Je suis dévasté. Impression que plus rien, ou presque, ne tient debout en moi et qu'une chiquenaude suffirait à faire tomber ce pan d'existence branlant. Le silence est insupportable, mais le son me tourmente. En particulier, les bruits qui se rapportent à l'enthousiasme bâtisseur. Les cris des ouvriers, les matériaux entrechoqués, la ferraille qui résonne en heurtant le bitume, le vrombissement de la scie circulaire et les stridences des perceuses. Toute cette agitation autour de l'avenir, l'édification, la construction. Un concentré d'optimisme béton qui me signifie à quel point ma détresse est relative, étrangère à l'entreprise, à la société toute entière et pour tout dire, universellement négligeable. Et c'est heureux pour l'univers, la société et l'entreprise qu'ils ne dépendent pas de mon humeur...

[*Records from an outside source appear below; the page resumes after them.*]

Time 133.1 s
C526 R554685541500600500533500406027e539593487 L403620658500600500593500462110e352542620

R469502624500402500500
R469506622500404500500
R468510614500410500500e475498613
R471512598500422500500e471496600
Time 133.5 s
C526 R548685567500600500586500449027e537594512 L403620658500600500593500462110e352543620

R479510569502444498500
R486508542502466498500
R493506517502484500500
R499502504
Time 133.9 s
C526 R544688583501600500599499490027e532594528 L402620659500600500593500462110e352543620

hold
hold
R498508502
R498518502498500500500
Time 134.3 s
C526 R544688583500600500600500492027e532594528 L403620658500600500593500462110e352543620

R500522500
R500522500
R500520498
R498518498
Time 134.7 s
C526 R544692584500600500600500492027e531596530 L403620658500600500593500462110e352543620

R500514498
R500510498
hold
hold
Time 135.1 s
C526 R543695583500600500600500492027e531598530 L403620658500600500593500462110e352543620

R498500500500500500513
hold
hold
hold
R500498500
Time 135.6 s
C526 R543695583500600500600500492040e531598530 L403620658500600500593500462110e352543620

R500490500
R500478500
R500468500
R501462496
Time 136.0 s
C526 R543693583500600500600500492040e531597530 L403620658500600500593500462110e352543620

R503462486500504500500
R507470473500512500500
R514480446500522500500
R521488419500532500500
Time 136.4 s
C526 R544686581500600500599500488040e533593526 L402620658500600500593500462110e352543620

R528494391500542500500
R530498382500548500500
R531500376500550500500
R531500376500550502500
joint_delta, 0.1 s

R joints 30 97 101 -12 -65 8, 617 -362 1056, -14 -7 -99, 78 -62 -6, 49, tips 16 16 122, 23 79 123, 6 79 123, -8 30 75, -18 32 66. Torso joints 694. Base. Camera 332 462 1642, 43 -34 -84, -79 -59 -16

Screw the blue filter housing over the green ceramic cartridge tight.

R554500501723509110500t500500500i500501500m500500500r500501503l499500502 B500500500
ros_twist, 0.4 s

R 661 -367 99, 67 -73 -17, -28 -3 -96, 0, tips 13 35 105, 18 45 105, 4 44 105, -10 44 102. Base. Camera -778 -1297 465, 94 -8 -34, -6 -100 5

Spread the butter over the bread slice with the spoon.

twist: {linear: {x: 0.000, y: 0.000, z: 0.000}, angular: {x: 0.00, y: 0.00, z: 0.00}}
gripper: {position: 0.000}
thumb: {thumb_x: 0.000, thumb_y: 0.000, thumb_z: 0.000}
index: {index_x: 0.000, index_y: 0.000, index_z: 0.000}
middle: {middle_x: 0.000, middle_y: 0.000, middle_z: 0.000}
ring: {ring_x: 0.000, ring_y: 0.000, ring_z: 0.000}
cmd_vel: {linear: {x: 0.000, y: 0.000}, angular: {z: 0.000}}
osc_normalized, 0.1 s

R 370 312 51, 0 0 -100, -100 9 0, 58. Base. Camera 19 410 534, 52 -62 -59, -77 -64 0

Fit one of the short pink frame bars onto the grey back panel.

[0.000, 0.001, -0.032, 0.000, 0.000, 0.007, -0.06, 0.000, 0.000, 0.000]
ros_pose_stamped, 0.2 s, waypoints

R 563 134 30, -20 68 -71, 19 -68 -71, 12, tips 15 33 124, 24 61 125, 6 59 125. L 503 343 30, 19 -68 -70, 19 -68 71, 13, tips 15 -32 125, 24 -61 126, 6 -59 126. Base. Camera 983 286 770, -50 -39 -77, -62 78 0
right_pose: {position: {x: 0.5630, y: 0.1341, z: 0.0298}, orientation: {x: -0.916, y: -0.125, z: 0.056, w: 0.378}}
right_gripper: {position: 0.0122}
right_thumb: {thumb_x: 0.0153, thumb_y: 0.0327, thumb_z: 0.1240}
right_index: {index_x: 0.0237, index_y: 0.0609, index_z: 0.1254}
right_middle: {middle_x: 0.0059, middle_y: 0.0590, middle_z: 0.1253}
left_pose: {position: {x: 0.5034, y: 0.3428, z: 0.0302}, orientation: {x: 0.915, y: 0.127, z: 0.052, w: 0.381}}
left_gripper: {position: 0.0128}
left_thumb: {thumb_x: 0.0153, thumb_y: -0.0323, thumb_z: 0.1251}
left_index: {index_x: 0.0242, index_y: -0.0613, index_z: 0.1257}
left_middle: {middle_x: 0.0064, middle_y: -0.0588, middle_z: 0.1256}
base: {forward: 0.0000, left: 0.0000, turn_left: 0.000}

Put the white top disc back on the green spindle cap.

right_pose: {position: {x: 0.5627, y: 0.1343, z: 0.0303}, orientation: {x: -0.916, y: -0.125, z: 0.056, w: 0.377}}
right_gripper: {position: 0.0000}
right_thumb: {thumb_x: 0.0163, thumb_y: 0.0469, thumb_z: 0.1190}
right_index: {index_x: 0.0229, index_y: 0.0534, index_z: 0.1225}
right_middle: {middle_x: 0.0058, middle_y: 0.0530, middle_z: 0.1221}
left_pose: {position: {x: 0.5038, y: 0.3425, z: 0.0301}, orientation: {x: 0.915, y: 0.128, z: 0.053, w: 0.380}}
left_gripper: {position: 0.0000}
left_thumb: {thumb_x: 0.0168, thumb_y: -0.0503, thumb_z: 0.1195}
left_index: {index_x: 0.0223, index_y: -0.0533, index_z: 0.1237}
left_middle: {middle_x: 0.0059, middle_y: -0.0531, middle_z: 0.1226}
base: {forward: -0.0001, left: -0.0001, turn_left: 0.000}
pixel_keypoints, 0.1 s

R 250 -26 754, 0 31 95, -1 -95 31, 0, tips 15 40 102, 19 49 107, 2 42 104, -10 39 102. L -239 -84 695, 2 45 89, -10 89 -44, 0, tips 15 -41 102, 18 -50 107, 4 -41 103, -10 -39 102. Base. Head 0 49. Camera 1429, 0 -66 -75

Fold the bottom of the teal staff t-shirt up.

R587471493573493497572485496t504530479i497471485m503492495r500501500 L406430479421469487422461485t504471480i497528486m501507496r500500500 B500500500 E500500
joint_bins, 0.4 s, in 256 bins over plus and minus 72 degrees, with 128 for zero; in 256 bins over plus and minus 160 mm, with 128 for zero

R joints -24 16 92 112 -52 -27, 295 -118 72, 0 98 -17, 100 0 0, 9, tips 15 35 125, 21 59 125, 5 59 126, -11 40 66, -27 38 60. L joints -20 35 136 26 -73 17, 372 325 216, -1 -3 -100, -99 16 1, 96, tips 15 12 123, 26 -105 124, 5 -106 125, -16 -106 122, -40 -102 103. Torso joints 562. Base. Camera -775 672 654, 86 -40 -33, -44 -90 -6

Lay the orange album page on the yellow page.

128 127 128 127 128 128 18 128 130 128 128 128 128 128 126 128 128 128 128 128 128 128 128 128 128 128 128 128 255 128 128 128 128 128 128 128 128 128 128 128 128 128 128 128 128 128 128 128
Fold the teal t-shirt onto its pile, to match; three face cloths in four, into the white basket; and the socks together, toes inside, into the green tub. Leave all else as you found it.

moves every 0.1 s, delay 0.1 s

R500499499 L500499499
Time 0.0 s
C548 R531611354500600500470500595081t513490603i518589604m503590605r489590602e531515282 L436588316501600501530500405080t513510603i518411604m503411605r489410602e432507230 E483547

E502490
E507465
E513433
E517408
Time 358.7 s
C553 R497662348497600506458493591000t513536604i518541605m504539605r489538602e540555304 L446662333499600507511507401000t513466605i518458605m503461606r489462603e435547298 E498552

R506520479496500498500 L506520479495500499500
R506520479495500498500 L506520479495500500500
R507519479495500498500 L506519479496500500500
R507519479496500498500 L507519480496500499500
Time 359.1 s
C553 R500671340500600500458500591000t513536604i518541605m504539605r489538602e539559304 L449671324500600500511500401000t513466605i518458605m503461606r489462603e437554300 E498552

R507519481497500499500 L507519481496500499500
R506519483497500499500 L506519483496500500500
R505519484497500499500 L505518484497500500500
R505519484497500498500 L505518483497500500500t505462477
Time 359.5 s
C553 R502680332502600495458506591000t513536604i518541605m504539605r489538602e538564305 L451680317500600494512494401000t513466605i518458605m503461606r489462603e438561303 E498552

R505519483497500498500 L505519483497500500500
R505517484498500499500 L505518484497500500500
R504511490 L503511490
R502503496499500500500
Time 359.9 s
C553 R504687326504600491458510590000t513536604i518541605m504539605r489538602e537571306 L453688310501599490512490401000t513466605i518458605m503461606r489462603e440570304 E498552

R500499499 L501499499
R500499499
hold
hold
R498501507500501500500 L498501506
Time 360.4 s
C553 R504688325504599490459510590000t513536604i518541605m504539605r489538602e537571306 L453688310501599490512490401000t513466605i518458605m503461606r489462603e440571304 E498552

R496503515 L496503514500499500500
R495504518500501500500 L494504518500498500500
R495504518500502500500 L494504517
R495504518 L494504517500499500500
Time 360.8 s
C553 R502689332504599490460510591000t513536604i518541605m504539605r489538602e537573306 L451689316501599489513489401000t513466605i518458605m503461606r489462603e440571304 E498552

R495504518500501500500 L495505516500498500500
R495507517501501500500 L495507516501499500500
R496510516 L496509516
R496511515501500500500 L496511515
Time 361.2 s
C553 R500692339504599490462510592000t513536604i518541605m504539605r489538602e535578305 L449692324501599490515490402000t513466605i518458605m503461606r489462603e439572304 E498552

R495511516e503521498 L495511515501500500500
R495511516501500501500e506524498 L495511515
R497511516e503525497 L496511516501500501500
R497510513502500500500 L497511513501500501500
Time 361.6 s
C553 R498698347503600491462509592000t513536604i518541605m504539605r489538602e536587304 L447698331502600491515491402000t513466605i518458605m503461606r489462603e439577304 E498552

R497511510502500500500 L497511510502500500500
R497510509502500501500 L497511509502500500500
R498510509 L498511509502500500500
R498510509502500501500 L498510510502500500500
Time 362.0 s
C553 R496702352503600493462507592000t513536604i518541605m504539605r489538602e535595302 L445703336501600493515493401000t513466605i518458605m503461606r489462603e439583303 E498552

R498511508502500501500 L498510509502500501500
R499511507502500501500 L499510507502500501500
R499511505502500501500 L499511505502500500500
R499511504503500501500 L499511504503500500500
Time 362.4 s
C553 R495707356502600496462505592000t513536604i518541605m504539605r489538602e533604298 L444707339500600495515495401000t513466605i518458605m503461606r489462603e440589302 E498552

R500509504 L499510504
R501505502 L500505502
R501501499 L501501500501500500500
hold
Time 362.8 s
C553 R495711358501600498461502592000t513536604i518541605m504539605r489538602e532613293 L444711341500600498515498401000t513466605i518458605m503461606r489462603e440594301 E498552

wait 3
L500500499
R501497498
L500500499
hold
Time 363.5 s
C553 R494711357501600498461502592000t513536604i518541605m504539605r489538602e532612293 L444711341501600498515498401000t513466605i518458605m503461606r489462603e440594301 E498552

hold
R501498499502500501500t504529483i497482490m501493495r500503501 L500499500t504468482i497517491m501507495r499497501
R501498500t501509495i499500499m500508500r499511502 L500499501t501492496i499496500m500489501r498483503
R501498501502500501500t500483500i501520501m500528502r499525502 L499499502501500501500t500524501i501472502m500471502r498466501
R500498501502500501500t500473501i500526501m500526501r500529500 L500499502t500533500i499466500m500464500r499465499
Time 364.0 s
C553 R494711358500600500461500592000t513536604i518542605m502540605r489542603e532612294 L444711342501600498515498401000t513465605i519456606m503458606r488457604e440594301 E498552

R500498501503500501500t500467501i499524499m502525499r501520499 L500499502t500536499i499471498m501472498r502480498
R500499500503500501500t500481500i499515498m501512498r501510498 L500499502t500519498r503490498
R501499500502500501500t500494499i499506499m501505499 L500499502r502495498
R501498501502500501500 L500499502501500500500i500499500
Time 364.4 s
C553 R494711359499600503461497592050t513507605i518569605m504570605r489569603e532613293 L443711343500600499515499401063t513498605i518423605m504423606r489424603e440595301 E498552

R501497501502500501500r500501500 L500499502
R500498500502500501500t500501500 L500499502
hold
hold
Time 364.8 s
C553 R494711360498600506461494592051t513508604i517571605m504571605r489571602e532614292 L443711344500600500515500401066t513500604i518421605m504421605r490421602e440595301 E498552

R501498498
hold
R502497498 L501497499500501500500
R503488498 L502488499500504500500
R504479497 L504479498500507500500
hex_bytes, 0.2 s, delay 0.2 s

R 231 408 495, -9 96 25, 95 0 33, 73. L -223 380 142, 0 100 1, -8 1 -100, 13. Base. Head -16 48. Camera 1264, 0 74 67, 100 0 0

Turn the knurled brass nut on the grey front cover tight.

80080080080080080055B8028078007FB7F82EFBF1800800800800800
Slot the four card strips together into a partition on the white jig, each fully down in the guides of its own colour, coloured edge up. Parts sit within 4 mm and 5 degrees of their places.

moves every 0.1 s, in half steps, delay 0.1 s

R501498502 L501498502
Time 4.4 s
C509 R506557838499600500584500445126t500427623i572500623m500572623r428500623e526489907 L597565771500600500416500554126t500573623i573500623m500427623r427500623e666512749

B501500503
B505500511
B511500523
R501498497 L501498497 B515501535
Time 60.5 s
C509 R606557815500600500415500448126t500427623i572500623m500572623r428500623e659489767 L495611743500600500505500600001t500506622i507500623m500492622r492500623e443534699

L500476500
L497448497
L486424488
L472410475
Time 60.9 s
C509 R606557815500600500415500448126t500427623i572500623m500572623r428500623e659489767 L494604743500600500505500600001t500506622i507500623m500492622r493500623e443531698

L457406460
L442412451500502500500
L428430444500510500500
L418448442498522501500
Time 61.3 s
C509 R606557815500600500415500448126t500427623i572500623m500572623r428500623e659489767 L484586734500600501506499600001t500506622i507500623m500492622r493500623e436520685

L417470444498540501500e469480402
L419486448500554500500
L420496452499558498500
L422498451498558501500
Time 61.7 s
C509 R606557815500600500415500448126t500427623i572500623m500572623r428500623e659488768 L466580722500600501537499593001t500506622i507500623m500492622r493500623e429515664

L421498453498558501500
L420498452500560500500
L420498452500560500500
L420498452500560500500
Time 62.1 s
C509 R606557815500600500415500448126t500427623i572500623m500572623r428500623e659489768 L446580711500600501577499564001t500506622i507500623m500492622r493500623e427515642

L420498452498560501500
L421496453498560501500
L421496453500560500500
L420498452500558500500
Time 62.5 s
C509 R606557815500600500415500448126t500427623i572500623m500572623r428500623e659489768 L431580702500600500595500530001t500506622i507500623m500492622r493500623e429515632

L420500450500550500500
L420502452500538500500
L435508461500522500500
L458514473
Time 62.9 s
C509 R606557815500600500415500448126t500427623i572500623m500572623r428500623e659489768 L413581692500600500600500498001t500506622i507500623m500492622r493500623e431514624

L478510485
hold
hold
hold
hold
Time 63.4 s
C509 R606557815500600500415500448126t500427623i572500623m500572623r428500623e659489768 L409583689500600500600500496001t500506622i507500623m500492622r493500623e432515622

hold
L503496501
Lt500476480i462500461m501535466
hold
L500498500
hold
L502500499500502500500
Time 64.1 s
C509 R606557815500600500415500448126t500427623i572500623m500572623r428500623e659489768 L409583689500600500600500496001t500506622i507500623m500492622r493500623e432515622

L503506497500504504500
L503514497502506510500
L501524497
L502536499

Ainsi cette catastrophe reste-t-elle privée, confinée entre trois murs atones et une bibliothèque. Elle échappera à la sphère de l'information. Elle ne se haussera pas à la hauteur du sublime. Personne, ou presque, n'aura à l'oublier car nul, ou presque, ne l'aura perçu ni même soupçonné. Les gens de ma condition restent des mimes de leur souffrance. Ils interprètent leurs rôles comme au temps du cinéma muet. Leurs paroles se résument à des gestes près du corps. C'est là qu'ils se racontent. Il faut s'approcher d'eux pour effleurer leur vérité.

Cinéma muet

par julienb @, mercredi 05 août 2015, 21:50 (il y a 3400 jours) @ Écrire

"Les gens de ma condition restent des mimes de leur souffrance"

abyssal

Cinéma muet

par Écrire, jeudi 06 août 2015, 15:17 (il y a 3399 jours) @ julienb

Oui. La douleur qui ne peut être exprimée par le verbe reste attachée au corps et enclose dans ses limites. Dotée d'une voix, elle pourrait être recueillie par d'autres consciences et aurait la possibilité de trouver un sens.